浅田 そうか。生まれたときからその環境にあれば、理解は早いかもしれません。


「武家社会のお話ではあるのだけれど、考えてみれば、今だって日本人は、家というものにがんじがらめにされているでしょう。」(浅田さん)

がんじがらめにされている「家」をテーマに


杏 浅田さんの新作、『流人道中記』を拝読しました。不義密通の罪に問われるも切腹を拒否して蝦夷への流罪となった旗本・青山玄蕃と、その押送人である19歳の見習与力・石川乙次郎の二人旅。二人が行く奥州街道筋の風景や食事の描写も素敵で、その意味でもなかなか旅に出られない今、読むのにぴったりでした。あたかも、二人と一緒に東北を旅しているような気分になれましたから。


『流人道中記』上・下 浅田次郎、中央公論新社

浅田 時代小説にも必ずテーマがあって、あの作品は率直に「武士とは何か」「家とは何か」なのです。罪を着せられた玄蕃が腹を切れば青山の家は安泰だったのに、そうしなかったために、家族も家来たちも路頭に迷うことになった。流人として一生恥を晒すというのは、当時の武士道にもとるものです。

杏 乙次郎には、それが許せなかったわけですね。

浅田 その考え方こそ、当時の武士のスタンダードだった。しかし、玄蕃は、その身をもって「命より大事な家とは、何なのだ」という根本的な問いかけをしたのです。

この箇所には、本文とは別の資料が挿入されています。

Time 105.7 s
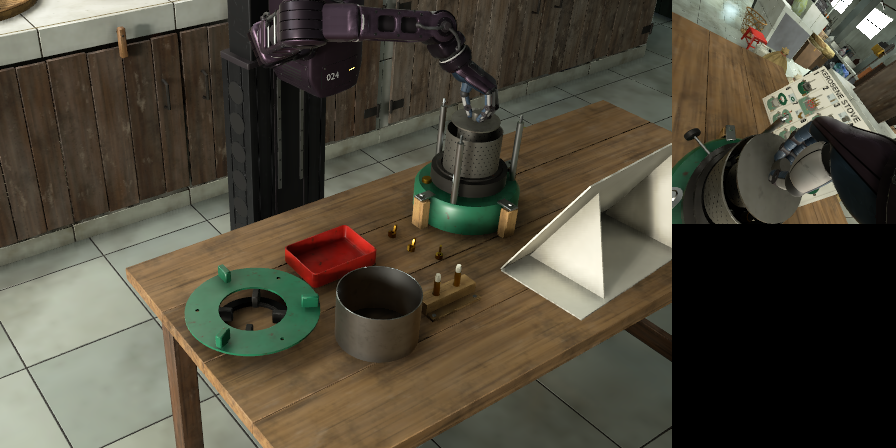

杏 江戸の世では、相当勇気のいる振る舞いだったはず。

浅田 武士はスーパーマンだったんですよ。司法も行政も立法も担って、軍事権も握っていたわけだから、その権力たるや現代の政治家なんて比べものになりません。それだけに、自覚とモラルがあって、そこから外れるのは並大抵なことじゃない。でも中には、物事を自由に見られた青山玄蕃のような人間もいたのではないか——いや、いてほしかった。

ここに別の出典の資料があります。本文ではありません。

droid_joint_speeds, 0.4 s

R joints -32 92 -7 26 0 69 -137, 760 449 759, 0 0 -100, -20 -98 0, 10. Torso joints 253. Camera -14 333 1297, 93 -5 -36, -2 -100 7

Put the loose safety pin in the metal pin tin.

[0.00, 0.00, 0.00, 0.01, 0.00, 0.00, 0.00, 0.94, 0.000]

杏 そういう思いが、魅力溢れる人物を生み出すのですね。

浅田 武家社会のお話ではあるのだけれど、考えてみれば、今だって日本人は、家というものにがんじがらめにされているでしょう。普段は意識していないかもしれないけれど、ふとした瞬間に、生まれ育った家や嫁いだ家に帰属している自分に気づくわけです。

杏 たしかに「家とは何か」というのは、今も考える機会が多いです。旅の間に二人が遭遇した事件の中でも印象が強かったのが、騙されて強盗の手引きをしてしまい、主殺しで磔の刑を言い渡された丁稚の亀吉の一件です。牢につながれた16歳の少年が、なんとか助からないものか、と祈るような気持ちで読みました。ああいう場面を書くときは、作家さん自身の心も揺れたりするのですか?

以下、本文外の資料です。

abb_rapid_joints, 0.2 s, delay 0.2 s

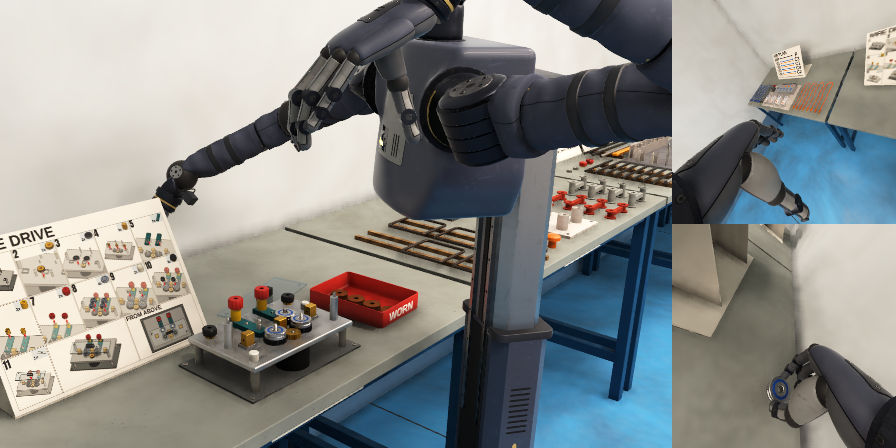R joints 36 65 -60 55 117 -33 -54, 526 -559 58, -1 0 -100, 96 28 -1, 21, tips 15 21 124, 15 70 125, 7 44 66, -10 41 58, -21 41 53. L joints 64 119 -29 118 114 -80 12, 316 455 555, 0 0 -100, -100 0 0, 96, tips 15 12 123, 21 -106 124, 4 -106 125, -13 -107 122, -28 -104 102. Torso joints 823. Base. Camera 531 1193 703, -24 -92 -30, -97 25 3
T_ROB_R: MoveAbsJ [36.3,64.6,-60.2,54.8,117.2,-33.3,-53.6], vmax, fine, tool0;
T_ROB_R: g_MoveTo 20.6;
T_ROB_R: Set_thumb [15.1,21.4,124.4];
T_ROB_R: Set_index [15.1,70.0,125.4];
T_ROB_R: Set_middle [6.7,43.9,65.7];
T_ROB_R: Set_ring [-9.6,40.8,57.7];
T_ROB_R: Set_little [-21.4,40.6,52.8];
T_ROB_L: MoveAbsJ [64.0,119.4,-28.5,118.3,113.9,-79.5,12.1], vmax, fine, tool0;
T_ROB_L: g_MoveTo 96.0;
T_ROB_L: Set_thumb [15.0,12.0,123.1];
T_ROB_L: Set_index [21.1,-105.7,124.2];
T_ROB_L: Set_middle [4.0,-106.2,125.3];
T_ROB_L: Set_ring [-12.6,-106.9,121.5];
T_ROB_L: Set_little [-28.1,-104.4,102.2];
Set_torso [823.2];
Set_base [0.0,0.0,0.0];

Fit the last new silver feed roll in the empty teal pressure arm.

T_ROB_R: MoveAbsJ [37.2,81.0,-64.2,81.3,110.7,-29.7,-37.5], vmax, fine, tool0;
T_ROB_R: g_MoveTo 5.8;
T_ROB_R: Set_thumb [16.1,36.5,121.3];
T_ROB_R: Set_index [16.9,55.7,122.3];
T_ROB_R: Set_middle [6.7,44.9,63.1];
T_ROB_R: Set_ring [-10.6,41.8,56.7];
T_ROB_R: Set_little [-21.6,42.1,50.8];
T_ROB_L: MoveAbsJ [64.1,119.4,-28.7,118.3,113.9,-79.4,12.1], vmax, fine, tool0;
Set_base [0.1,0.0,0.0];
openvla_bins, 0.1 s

浅田 あそこは、正直、「なんとかこいつを救う手立てはないものか」と自問自答しながら書きました。家族から命乞いまでされた(笑)。女房が「話があります」って言うから、なんだ、最近は悪いことなんかしてないぞと思ったら、「亀吉を助けてあげられませんか」と、真顔で言われて。

杏 痛いほどわかります。これ以上は控えますけど、先生がそこまで葛藤した末に導き出したストーリーだったことを知ると、あのシーンがより奥行きのあるものに感じられてきます。

浅田 そう言っていただけると、作家冥利に尽きますよ。